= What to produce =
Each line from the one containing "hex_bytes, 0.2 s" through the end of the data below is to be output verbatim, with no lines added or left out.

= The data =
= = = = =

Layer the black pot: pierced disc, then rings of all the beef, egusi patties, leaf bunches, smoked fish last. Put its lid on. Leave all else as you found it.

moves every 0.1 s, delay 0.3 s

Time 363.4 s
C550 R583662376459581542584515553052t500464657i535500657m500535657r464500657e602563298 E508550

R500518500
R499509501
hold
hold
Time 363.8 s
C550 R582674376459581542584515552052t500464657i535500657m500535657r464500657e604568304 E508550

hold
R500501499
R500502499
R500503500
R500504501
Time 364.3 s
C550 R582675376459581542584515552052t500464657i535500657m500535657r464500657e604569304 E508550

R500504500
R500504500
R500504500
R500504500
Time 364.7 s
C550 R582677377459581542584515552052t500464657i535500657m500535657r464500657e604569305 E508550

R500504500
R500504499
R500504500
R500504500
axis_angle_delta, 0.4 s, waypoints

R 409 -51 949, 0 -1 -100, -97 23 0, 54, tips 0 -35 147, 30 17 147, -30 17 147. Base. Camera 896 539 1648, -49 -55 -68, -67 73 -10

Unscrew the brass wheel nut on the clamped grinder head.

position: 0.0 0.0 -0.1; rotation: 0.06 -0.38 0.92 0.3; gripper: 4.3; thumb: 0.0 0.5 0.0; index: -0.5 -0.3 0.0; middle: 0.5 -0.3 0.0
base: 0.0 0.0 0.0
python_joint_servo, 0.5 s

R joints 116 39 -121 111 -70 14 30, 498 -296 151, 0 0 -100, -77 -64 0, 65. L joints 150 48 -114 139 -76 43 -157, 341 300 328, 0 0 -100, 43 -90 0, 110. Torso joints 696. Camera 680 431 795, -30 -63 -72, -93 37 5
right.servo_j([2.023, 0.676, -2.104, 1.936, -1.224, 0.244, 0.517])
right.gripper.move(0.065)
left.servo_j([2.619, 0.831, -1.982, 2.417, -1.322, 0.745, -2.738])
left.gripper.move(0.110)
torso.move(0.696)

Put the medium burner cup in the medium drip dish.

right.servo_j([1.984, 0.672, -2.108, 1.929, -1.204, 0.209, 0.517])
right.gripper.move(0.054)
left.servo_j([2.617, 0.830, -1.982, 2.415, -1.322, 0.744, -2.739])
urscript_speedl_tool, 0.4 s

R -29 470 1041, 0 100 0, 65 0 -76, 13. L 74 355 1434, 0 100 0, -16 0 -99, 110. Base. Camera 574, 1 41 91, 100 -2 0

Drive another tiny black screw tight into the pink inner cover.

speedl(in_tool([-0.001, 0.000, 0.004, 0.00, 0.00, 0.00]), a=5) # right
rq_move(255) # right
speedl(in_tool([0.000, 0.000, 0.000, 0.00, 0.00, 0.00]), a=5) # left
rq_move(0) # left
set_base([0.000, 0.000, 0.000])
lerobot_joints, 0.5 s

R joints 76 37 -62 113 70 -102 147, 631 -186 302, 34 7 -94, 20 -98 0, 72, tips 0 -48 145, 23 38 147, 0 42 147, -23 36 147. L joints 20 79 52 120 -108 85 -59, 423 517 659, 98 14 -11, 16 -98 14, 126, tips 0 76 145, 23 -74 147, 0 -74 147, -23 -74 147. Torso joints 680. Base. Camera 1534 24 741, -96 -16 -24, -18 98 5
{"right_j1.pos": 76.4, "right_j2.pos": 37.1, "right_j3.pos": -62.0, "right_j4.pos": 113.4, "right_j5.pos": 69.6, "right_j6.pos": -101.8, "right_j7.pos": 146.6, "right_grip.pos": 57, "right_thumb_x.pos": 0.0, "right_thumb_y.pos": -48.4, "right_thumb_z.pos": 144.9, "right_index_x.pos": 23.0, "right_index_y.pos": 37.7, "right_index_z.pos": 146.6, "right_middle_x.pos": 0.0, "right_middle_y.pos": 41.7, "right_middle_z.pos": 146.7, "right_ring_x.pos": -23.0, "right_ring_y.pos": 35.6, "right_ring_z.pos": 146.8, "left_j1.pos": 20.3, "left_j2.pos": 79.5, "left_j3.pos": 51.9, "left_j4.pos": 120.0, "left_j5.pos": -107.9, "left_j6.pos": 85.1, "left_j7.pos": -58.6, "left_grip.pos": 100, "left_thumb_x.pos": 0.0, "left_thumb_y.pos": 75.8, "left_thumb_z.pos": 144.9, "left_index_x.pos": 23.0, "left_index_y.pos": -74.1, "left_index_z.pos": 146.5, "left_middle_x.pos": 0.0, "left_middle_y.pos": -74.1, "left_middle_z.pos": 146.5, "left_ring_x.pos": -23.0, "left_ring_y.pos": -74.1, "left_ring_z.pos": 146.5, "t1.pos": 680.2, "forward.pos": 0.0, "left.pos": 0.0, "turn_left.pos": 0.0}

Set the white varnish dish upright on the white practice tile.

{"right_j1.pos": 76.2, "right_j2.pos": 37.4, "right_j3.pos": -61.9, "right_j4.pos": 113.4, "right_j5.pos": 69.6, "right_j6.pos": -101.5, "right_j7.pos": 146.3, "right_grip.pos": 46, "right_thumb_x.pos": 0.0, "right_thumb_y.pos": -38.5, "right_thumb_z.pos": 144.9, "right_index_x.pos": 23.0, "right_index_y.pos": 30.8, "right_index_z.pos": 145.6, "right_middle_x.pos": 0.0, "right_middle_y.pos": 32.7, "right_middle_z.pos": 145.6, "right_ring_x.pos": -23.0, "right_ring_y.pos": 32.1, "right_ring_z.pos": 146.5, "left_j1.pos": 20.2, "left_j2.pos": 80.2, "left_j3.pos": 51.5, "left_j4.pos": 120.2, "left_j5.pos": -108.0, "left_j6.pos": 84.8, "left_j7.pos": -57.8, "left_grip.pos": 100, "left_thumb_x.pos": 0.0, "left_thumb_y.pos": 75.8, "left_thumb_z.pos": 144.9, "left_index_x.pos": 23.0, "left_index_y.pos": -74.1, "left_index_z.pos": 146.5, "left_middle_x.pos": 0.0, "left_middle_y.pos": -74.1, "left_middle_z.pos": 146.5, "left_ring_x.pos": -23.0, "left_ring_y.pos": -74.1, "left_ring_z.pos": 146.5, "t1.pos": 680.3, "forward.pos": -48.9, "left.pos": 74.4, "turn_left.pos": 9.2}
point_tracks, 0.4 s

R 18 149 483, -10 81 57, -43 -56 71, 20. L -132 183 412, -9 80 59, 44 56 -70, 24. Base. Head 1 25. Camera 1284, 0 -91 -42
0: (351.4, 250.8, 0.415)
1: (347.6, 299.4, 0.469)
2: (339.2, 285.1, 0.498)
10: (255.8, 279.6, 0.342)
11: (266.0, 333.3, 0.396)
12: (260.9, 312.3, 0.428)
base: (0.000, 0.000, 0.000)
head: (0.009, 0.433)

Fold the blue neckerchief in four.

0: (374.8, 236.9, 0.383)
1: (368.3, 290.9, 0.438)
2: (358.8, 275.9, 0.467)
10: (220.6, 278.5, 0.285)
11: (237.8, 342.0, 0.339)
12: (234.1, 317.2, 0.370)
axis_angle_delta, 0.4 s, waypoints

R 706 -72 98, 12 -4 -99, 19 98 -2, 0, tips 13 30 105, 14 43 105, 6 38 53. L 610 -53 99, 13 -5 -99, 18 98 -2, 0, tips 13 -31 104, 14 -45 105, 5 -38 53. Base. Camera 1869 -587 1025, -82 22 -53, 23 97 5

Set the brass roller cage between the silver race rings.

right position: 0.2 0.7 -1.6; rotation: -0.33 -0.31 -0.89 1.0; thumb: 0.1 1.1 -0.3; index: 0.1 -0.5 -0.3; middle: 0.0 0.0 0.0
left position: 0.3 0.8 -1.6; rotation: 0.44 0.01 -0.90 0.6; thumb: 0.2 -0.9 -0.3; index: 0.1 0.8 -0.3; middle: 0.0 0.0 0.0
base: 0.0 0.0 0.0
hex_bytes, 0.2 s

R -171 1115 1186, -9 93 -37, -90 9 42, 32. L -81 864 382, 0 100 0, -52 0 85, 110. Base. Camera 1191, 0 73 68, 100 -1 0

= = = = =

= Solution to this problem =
hex_bytes, 0.2 s

R -171 1115 1186, -9 93 -37, -90 9 42, 32. L -81 864 382, 0 100 0, -52 0 85, 110. Base. Camera 1191, 0 73 68, 100 -1 0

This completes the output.